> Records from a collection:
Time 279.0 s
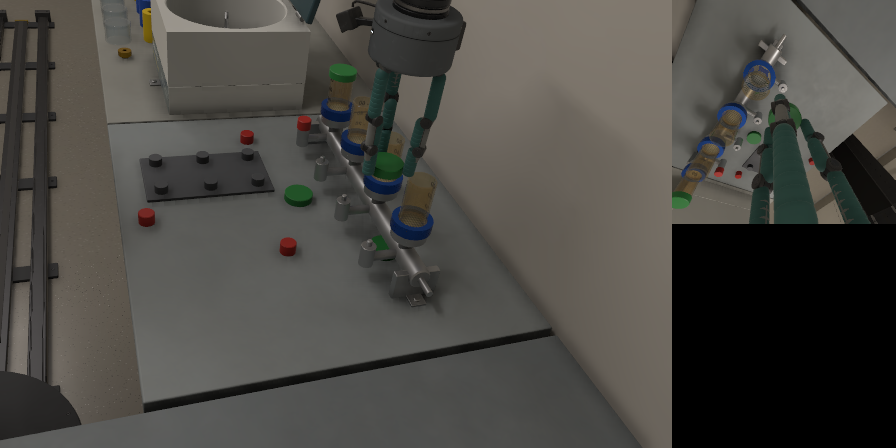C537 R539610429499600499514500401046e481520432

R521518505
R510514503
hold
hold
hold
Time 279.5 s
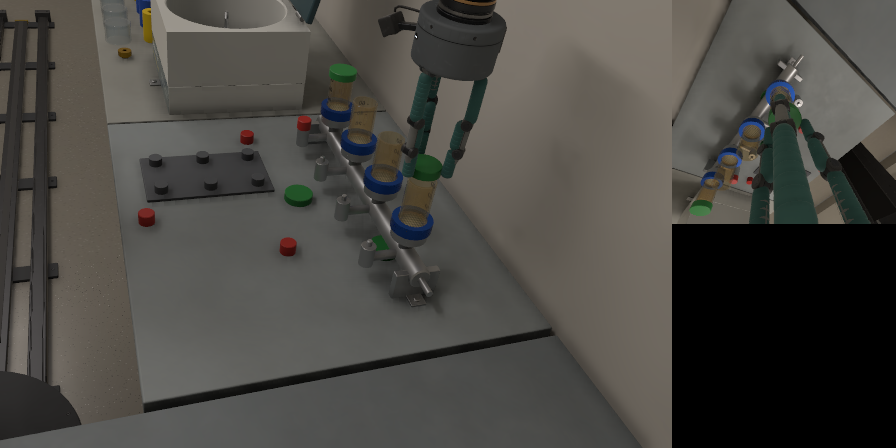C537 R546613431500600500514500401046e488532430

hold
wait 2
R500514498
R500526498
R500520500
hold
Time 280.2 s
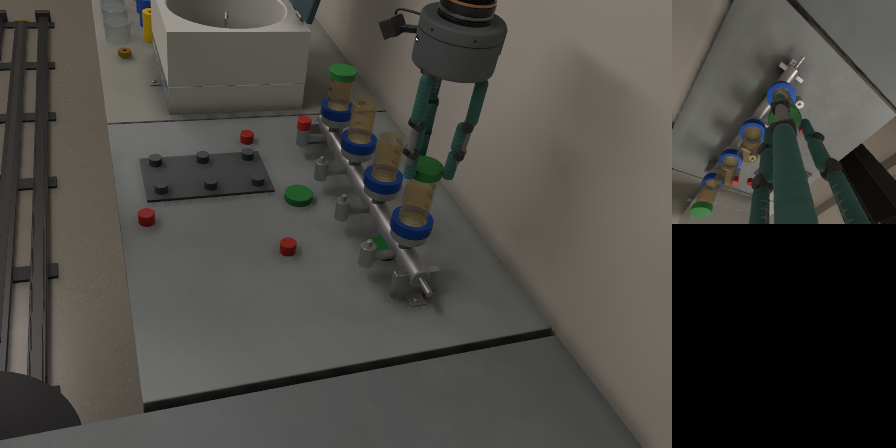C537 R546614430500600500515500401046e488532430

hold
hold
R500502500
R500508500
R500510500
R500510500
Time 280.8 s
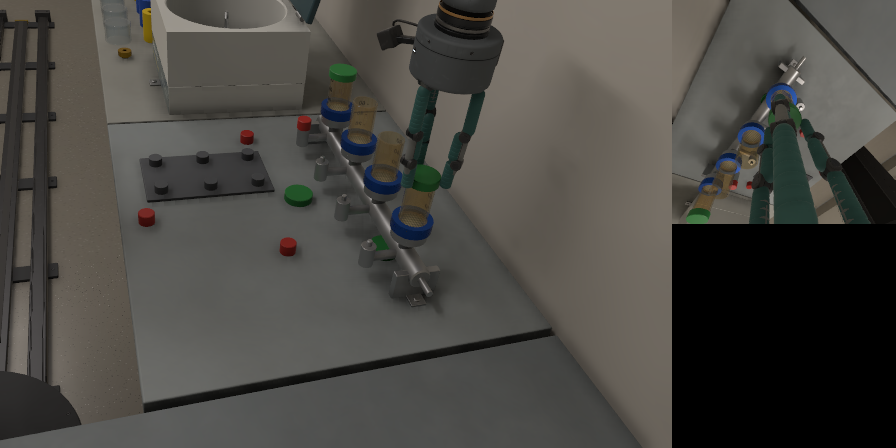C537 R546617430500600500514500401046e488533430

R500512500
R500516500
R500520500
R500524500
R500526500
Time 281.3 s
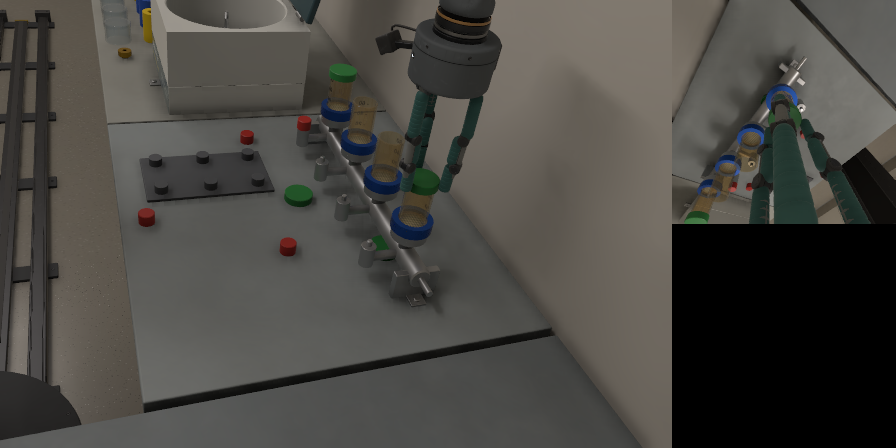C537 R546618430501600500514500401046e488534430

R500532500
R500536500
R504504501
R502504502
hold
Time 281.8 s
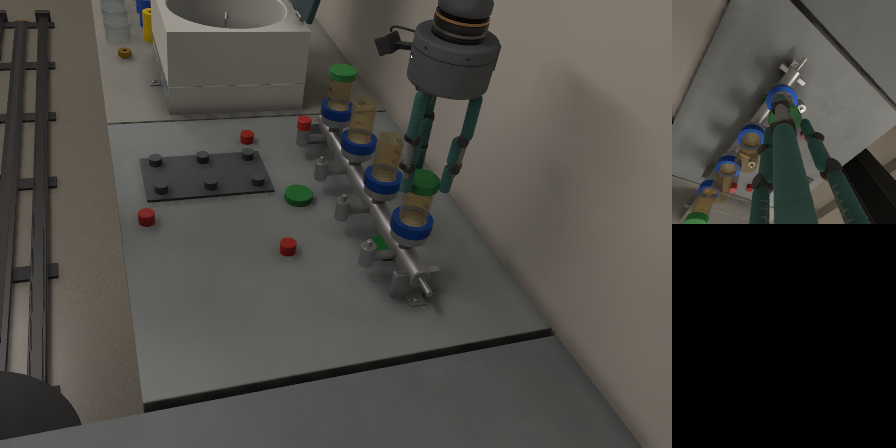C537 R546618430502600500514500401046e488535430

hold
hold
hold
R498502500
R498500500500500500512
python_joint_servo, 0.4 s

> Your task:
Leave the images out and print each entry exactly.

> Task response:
Time 279.0 s
C537 R539610429499600499514500401046e481520432

R521518505
R510514503
hold
hold
hold
Time 279.5 s
C537 R546613431500600500514500401046e488532430

hold
wait 2
R500514498
R500526498
R500520500
hold
Time 280.2 s
C537 R546614430500600500515500401046e488532430

hold
hold
R500502500
R500508500
R500510500
R500510500
Time 280.8 s
C537 R546617430500600500514500401046e488533430

R500512500
R500516500
R500520500
R500524500
R500526500
Time 281.3 s
C537 R546618430501600500514500401046e488534430

R500532500
R500536500
R504504501
R502504502
hold
Time 281.8 s
C537 R546618430502600500514500401046e488535430

hold
hold
hold
R498502500
R498500500500500500512
python_joint_servo, 0.4 s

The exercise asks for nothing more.